What’s in it for Velents? Claude, alongside other platforms, will help Velents’ clients operate more efficiently and scale faster, co-founder and CEO Mohamed Gaber tells EnterpriseAM. The company will use the partnership to support large firms in Saudi and Egypt.

REMEMBER- Velents launched the first fully integrated Arabic-speaking AI employee, Agent.sa, in October, alongside a USD 1.5 mn funding round earmarked for Arabic language model development, Agent.sa’s integration ecosystem, and private cloud infrastructure.

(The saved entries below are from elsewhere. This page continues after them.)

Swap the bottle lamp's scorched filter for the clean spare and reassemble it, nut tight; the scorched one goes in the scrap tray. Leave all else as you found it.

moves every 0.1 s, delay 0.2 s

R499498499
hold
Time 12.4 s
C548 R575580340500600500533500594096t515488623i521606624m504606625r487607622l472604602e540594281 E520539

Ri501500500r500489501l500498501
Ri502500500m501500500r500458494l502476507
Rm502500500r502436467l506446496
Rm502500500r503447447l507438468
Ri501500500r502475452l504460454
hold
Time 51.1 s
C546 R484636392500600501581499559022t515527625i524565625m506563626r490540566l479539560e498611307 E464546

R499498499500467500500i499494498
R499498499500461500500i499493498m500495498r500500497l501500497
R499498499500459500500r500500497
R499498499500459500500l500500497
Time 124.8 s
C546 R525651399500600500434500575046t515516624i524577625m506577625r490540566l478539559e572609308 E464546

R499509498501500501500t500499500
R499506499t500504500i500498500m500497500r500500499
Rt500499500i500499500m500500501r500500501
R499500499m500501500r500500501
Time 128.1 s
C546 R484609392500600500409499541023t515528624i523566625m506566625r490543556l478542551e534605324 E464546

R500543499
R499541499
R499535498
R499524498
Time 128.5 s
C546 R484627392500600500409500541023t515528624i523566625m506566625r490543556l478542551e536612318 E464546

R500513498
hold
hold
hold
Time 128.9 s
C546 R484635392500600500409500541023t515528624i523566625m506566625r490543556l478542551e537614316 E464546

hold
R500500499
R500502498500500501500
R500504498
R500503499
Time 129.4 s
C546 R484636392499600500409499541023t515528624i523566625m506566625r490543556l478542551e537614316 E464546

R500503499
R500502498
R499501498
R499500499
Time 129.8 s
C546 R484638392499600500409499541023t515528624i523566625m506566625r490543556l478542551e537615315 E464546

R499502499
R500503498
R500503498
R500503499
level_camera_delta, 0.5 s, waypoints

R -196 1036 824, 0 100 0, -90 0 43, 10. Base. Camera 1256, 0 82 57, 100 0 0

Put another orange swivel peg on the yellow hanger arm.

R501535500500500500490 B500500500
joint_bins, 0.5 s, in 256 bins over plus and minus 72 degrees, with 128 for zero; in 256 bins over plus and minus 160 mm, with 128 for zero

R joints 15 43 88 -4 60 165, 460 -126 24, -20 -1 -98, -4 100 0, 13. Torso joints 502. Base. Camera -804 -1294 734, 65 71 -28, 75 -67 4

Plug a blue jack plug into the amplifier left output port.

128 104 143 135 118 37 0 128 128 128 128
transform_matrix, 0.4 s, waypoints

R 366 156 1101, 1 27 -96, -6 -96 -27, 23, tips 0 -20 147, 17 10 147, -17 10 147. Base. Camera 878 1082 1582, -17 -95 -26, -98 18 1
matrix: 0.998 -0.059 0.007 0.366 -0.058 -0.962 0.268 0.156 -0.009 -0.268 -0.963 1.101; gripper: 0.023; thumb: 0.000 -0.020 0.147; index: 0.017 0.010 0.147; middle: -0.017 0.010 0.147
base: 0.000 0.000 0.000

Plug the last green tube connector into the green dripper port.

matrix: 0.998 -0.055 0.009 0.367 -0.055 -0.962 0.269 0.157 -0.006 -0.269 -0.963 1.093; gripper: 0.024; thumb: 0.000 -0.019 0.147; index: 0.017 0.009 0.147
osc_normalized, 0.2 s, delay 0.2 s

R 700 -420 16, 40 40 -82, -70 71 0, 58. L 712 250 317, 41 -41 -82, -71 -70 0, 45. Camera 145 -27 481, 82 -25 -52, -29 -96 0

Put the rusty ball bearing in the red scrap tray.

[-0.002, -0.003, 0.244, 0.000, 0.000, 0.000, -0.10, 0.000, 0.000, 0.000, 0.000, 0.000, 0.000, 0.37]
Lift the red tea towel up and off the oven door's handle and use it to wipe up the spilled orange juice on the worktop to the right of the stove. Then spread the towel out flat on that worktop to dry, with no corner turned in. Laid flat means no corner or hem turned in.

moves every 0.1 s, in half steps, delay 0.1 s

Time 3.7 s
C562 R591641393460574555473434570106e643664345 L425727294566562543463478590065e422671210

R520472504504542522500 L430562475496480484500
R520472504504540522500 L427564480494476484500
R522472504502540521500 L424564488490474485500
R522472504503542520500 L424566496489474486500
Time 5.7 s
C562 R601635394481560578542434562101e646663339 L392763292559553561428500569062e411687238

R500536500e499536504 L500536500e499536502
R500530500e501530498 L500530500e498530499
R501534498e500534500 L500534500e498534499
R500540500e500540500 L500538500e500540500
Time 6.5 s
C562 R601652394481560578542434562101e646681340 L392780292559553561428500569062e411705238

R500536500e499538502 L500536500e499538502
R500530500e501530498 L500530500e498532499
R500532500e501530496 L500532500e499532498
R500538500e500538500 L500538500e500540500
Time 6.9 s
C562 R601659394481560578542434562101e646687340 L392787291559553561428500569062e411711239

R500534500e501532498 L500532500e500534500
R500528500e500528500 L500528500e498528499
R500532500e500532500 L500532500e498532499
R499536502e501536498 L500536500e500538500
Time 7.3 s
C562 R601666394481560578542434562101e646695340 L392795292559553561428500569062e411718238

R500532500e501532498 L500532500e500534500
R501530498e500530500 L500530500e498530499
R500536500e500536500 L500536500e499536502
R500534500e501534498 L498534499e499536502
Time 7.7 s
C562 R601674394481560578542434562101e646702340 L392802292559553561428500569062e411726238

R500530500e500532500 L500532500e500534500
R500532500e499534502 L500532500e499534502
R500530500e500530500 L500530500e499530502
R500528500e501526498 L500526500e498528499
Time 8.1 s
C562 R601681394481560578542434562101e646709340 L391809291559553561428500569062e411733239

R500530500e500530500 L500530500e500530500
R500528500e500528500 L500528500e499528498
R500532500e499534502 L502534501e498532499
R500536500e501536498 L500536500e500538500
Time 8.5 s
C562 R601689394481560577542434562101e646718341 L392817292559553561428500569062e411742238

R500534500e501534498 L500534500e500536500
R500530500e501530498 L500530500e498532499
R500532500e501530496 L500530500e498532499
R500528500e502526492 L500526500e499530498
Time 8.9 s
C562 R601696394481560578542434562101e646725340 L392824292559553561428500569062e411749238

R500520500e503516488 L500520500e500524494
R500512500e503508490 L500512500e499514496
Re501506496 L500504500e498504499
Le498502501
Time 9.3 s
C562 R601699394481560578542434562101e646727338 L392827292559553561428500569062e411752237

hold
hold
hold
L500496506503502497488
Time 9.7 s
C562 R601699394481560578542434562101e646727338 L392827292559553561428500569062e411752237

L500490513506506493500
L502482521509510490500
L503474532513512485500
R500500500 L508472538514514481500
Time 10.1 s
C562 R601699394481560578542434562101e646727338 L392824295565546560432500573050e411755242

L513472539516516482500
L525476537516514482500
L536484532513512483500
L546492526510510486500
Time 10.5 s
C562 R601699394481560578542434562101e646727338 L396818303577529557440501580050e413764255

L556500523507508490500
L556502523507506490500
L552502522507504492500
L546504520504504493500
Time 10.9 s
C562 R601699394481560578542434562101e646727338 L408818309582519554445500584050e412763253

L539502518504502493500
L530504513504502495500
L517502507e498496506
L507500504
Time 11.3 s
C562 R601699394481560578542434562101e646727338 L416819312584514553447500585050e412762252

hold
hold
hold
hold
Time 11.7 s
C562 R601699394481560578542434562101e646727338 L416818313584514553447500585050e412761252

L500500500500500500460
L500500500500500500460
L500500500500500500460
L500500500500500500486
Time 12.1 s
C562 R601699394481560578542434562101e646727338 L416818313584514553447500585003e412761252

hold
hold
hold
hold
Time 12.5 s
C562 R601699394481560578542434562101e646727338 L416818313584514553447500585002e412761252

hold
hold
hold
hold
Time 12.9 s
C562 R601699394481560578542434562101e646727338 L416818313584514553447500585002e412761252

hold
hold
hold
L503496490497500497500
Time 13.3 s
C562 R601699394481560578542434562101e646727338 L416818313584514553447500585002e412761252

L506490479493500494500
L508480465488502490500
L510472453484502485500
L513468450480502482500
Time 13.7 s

The bigger play — sovereign AI: The Claude partnership is one piece of a longer-term wager on locally controlled infrastructure. “What we are trying to do is that we cooperate with either regional or international firms so that we offer sovereign AI inside the governments and big entities because technology becomes something we control,” Gaber says.

The risks of overreliance are already playing out: Last week, the US government suspended all foreign access to Anthropic’s Fable 5 and Mythos 5 — abruptly cutting off customers worldwide. Anthropic complied but disputed the order, calling the security concern a narrow jailbreak replicable by other publicly available models. “When a government decided to close the technology on specific people, it was able to do that. And the companies were not able to object,” Gaber said, stressing the need for locally controlled AI infrastructure.

What’s next: Velents is targeting 4x growth this year, following a similar run last year, co-founder Abdulaziz Almuhaydib tells EnterpriseAM. The product focus is on advanced Arabic speech-to-text and text-to-speech systems — built to reduce dependence on global models. Geographically, after two years scaling in Saudi through partnerships with Red Hat and IBM, Velents entered Egypt this quarter and is planning to “focus more on the recent expansion,” Almuhaydib tells us, having already been working with Abou Ghaly, Xcite, Nafeza, and Circle K.